フリーで活動中の現役美大生。発達障害(注意欠陥障害)と双極性障害と闘って生きています。


この記事は、注意欠陥型の発達障害に悩む私が本日コンビニアルバイトを“不採用覚悟“で受けてきた話 です。


発達障害の内の1つである注意欠陥障害とは (不注意型の例)
・細部に対して注意を払えないことが多い
・勉強や遊びに注意を持続させる事が困難である
・直接話しかけられても聞いてないように見える
・指示に従わないことが多く、言われたことをやり遂げられないことが多い
・課題や活動を手際よく行えないことが多い
・よく物をなくす
・外からの刺激を受けるとすぐ気がそれる
・物忘れが多い

https://www.msdmanuals.com/ja-jp/ より引用


上記に書いてあることを文字だけで見ると、


こんなことは誰でも当てはまる。こんなことは努力不足だ。何でもかんでも障害にしたがるな。甘えるな。


と、思う方もいらっしゃると思います。


実際に私は今までそのような言葉を沢山の方に投げられ、そして自分から自分へと投げ、自分を責め続けていました。


天然  個性  ドジ  おっちょこちょい



私を含め、発達障害の人が周囲にしばしば言われる特徴です。

そう、これは誰にでも当てはまるところは必ずあり誰にでもある一部なのです。

ミスをしない人間なんて、存在しませんものね。


ではその一部が何故“障害”となってしまうのか。


それは 頻度と作用の大きさ にあります。



発達障害は、生まれつきの 脳の障害 です。

完全な障がい者でもなければ完全な健常者でもない。その中間に位置する、言うなればとても微妙で理解されにくい存在。

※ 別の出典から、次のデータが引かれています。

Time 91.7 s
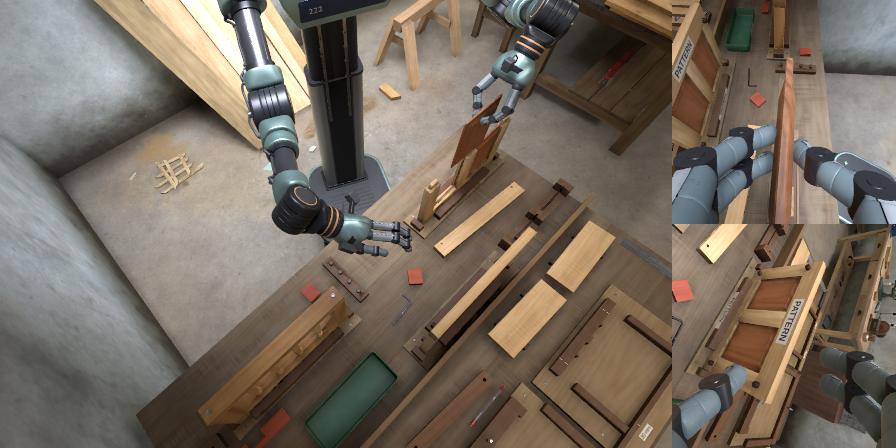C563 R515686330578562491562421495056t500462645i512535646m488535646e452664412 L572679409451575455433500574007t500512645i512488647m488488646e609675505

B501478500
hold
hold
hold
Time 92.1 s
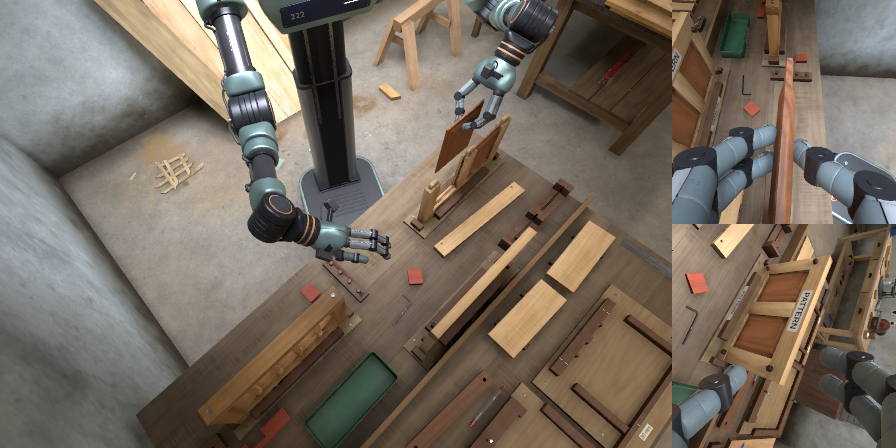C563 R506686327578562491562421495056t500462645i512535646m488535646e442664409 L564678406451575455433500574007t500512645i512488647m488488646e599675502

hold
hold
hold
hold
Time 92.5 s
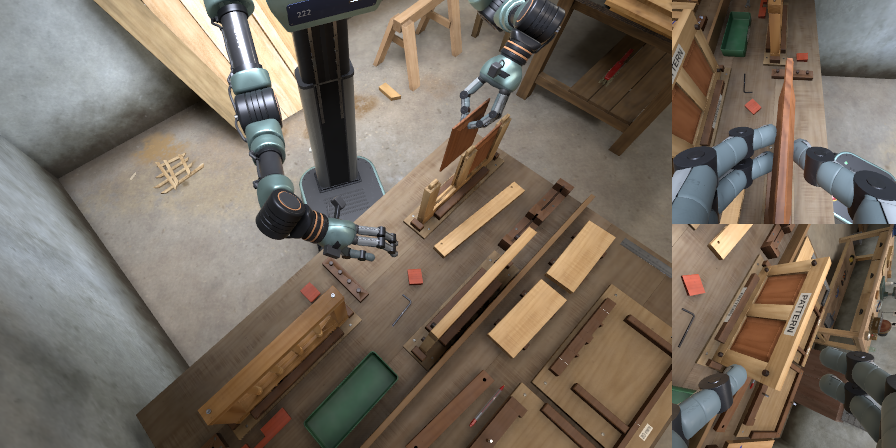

大人の発達障害は、大人になるまで自身でも気付かないことが多いです。それは第一に、


・見た目は完全なる健常者であること。



そして症状が「誰にでも当てはまる一部」でもあるために、日常生活では天然・ドジ・マイペース・少しおかしい人。で済んでしまうからです。

実際に私も周囲からはそう言われていました。


大人になれば大体の人は誰しも働きはじめます。

この“働く”という場面で、発達障害はエベレスト並に高い障壁となりそこで初めて気付くのです。






時は数年遡り、私が高校1年生だった時のこと。

大学進学への費用を少しでも貯めるため、私は某ピザチェーン店でアルバイトを始めました。

「はなぽんさんは頭のいい高校だし、話し方も真面目だから期待しているよ。よろしくね。」

と面接時に店長さんからは言われました。しかし実際に働いてみると、私は蓋をひっくりかえしたかのような


超無能野郎だった。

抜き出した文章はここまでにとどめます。